Ya Vereceğiz ya Savaşacağız
Öyle bir hileli (manipülasyon) süreci yaşıyoruz ki; PKK’ya bir devlet, bir devlet de, Cemaate vermeliyiz. Cemaate ve PKK’ya birer devlet verirsek, ülkemiz demokrasi cenneti olacak!
Bu iş nasıl olacak derseniz? Önce PKK ile barış yapacağız. Bu barışı bize bahşettikleri için, PKK Güneydoğu'da bir devlet vereceğiz.
Cemaate özgürlük vereceğiz, o da gelip devletin geriye kalanına, ABD adına el koyacak!
Yani ülkemizi savunmadan, emek sarf etmeden, ülkemizi emperyalizm adına parçalayacağız. Bunun adı da, demokrasi olacak.
Devletimiz ve topraklarımıza biz hükmetmiyorsak, demokrasi adına kim hükmedecek?
ABD hükmetti mi, orada demokrasi var demektir!
Şunu anlıyorum. Cemaat, devleti içerden ele geçirmek için şimdilik özgürlük istiyor. Devleti ele geçirme “özgürlüğü”…
PKK “barış” istiyor. Bu barış Güneydoğuda daha rahat örgütlenme isteğinden başka bir şey değil.
Biz cemaatlere ve etnik ayrıcalıklara bir şeyler vereceğiz ki, onlar da kolayca devlet kursunlar. Amerika da, şehir devletlere kavuşsun ki, yönetmesi kolay olsun istiyor.
Bunlara devlet verirsek Türk halkına ne kalıyor? Esaret.
Yaşadığımız etnik ve cemaatler savaşı, Türkiye’yi parçalama savaşıdır. Hiçbir devlet kendi kendini yok edecek anlaşmalara ve eylemlere girişmez.
Bir söz vardır ya… Eşyanın tabiatına aykırı diye…

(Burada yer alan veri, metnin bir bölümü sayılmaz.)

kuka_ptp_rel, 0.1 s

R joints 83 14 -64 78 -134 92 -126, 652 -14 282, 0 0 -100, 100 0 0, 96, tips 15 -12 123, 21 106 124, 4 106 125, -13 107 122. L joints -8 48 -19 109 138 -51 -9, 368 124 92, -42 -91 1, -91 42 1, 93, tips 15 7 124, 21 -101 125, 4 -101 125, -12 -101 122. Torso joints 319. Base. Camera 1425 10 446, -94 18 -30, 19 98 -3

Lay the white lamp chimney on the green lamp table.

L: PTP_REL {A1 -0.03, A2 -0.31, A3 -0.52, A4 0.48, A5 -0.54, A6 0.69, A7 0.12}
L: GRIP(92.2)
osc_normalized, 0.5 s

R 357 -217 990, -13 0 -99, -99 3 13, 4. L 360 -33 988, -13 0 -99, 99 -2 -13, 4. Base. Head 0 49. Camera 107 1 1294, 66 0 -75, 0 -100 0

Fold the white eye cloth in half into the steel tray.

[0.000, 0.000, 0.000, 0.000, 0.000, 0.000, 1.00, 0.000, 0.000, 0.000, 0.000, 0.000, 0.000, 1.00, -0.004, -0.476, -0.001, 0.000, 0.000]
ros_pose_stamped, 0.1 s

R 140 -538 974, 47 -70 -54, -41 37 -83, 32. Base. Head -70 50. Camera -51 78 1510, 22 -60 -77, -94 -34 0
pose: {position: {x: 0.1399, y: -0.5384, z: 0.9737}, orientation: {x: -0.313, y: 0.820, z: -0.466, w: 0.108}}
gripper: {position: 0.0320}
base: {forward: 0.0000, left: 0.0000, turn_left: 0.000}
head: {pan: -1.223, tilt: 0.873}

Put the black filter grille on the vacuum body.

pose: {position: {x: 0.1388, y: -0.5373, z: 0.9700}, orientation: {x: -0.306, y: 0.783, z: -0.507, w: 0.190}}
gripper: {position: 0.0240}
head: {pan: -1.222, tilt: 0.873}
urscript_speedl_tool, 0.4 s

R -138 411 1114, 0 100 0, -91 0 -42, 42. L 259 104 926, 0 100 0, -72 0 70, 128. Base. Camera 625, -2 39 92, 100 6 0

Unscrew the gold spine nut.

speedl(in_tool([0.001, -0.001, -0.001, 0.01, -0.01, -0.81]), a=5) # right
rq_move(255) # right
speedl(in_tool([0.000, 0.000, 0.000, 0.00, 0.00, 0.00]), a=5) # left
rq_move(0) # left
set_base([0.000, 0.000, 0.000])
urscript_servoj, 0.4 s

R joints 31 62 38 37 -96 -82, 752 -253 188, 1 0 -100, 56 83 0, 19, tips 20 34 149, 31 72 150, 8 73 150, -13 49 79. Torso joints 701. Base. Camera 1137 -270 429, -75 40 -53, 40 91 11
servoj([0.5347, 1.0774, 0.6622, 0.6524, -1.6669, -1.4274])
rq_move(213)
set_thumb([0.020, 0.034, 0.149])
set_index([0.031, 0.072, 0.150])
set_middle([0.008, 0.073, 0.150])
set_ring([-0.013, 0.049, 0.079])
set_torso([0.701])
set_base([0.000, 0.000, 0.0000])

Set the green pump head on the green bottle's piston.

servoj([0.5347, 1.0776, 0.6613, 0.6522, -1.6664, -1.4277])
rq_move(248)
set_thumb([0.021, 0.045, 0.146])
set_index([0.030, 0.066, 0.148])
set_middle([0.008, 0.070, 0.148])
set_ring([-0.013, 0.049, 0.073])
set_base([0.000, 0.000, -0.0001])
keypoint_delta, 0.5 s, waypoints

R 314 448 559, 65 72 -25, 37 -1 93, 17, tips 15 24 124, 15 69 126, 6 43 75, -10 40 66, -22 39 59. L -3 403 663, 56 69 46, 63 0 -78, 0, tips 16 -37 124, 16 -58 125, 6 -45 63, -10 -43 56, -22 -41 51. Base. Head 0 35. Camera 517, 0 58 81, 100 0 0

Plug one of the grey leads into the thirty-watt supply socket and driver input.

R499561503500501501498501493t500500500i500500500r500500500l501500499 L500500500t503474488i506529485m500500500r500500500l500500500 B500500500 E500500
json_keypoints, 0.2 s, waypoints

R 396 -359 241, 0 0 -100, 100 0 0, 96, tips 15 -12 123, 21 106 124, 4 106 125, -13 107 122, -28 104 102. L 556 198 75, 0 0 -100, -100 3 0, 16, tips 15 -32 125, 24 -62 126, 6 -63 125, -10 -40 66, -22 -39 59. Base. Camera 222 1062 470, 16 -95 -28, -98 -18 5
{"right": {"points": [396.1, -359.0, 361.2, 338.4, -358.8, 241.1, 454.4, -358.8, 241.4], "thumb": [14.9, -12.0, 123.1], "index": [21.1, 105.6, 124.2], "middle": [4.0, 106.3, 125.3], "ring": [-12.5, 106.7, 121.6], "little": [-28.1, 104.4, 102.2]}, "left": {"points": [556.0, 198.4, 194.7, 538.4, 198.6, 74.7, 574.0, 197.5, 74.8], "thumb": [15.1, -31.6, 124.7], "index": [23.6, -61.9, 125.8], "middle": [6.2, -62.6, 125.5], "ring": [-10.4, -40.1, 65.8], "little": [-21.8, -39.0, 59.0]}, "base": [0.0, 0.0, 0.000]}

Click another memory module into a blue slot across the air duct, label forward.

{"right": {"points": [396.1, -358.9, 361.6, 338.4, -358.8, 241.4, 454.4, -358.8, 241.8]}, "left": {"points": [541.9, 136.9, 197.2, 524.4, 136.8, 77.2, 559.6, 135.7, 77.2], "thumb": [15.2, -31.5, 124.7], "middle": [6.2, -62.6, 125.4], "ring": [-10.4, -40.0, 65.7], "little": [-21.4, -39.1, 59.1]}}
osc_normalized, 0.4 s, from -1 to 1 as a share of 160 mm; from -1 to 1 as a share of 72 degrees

Etnik terörün istediği barış da, cemaatin istediği devlet içinde örgütlenme isteği de, Anadolu topraklarını parçalayarak ABD emrine verme işidir.
Onun için hem PKK’nın hem de Cemaatin arkasında emperyalizm vardır.
İç işbirlikçilerle, iç cephede savaşmak; emperyalizm ile savaşmaktır. Aslında biz ne PKK, ne de Cemaatle savaşıyoruz. Emperyalizmin kendisi ile savaşıyoruz.
Kurtuluş Savaşında İngiliz Sterlinleriyle, 19 yerleşim yerinde, isyanlar çıkaranların torunları, şimdi aynı yolda devam ediyorlar.
Her şeyi anlıyorum da; bazı solcuların ve sosyal demokratların cemaatin kuyruğuna takılmalarını anlamıyorum. Önce PKK’nın kuyruğunu takıldılar, şimdi de Cemaatin… Güç olmak yerine kolaycılığa gidip, kuyrukçu olmak…
Kurtuluş Savaşı'na göre bir eksiğimiz var. Kurtuluş Savaşının başında, Mustafa Kemal gibi, halka, bilime ve akla inanan birisi vardı.
Olsun.
Vatan savunması başlamışsa, savunma gerçek liderini, mücadele içinde bulacaktır. Zaten Mustafa Kemal de, mücadele içinde yetişmiş olgunlaşmış bir önderdi.